Michael D. Viron wrote:
 
 I assume you've noticed the behavior that occurs (in most of the web
 browsers I've used) where, if there is an element in the page wider
 than the window width, the window expands horizontally to accomodate
 this element.  (It happens for wide graphics, tables, and preformatted
 text.)  You must scroll horizontally to see the entire graphic, table,
 or preformatted text.  Unfortunately, all other text then wraps at the
 same width, which means you must scroll horizontally to read any text.
 It is this second behavior that I find annoying -- do you know of any
 HTML tags that can be used to control the width at which text wraps, or
 any other workaround short of building a program to wrap the text at a
 reasonable width and then enclose it in pre tags or something like
 that?
 
 Is this an issue of HTML or an issue of how browsers have implemented
 HTML.  Even if it is an issue with how browsers' implement HTML, it
 would be nice if the HTML people added something to deal with this
 issue.
 
 Actually, this is not an HTML issue--it is an issue of some, not all HTML
 developers developing fixed width pages.  I mean, just because something
 looks good at 1024 x 768, doesn't mean that people using 640 x 480 (or for
 that matter 800 x 600) will be able to see it without having to scroll
 horizontally.  There are several ways to handle this -- do not set a
 specific width for a table column, or use stylesheets for positioning and
 instead of stuff like font /font and so forth (the preferred way for
 html 4.01 and xhtml 1.x).
 
 A standard 640 x 480 screen can see at most about 600-620 pixels before you
 end up scrolling horizontally.  Anyways, a good designer / developer will
 set up a site such that it will resize accordingly based on how large /
 small the screen is.
 
 An 2-column example (in strict xhtml 1.0 / css 2.0, that works for at the
 very least Netscape 4.77, IE 5.5, Netscape 6.x, and Mozilla) where the left
 column is fixed width, and the right column is variable can be seen here:
 http://webspinners.uwf.org/~mviron/prototypes/mvo/index-test.php  (I
 haven't seen this in all browsers on all OSes, so I'm not sure how well it
 looks on earlier versions of Netscape, IE, and so forth--if you do try a
 browser I don't list here, send me a screenshot off list with what it looks
 like)
 
 Michael
 
 --
 Michael Viron
 Registered Linux User #81978
 Senior Systems  Administration Consultant, Web Spinners, Univ. of West
 Florida
 Project Coordinator / Primary Developer, General Education Online




Re: [newbie] mutli platform html editor

2001-07-09 Thread Romanator

Kevin Fonner wrote:
 
 Are there any decent web page editors that are compatable with bot linux and
 windows.  What I mean is a program with binarys for both platforms.
 
 Thanks
 Kevin

Hi Kevin,

I recently downloaded IBM's WebSphere Homepage Builder from www.ibm.com
and it works great.

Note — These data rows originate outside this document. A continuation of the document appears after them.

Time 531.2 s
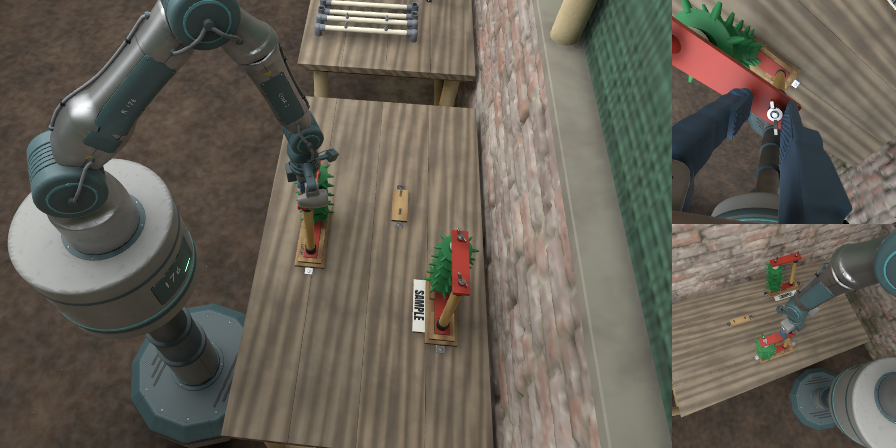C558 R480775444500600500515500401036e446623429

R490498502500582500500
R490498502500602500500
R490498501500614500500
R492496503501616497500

They have a Linux and Windows version. The price is
around $69 US. A 60 day trial copy can be found by using the following
link:

http://www14.software.ibm.com/webapp/download/preconfig.jsp?id=2001-06-13+13%3A10%3A53.117321Rcat=ads=c

Roman
Registered Linux User #179293
su is not the root of your problem
but the start of a new journey




[newbie] mutli platform html editor

2001-07-08 Thread Kevin Fonner

Are there any decent web page editors that are compatable with bot linux and
windows.  What I mean is a program with binarys for both platforms.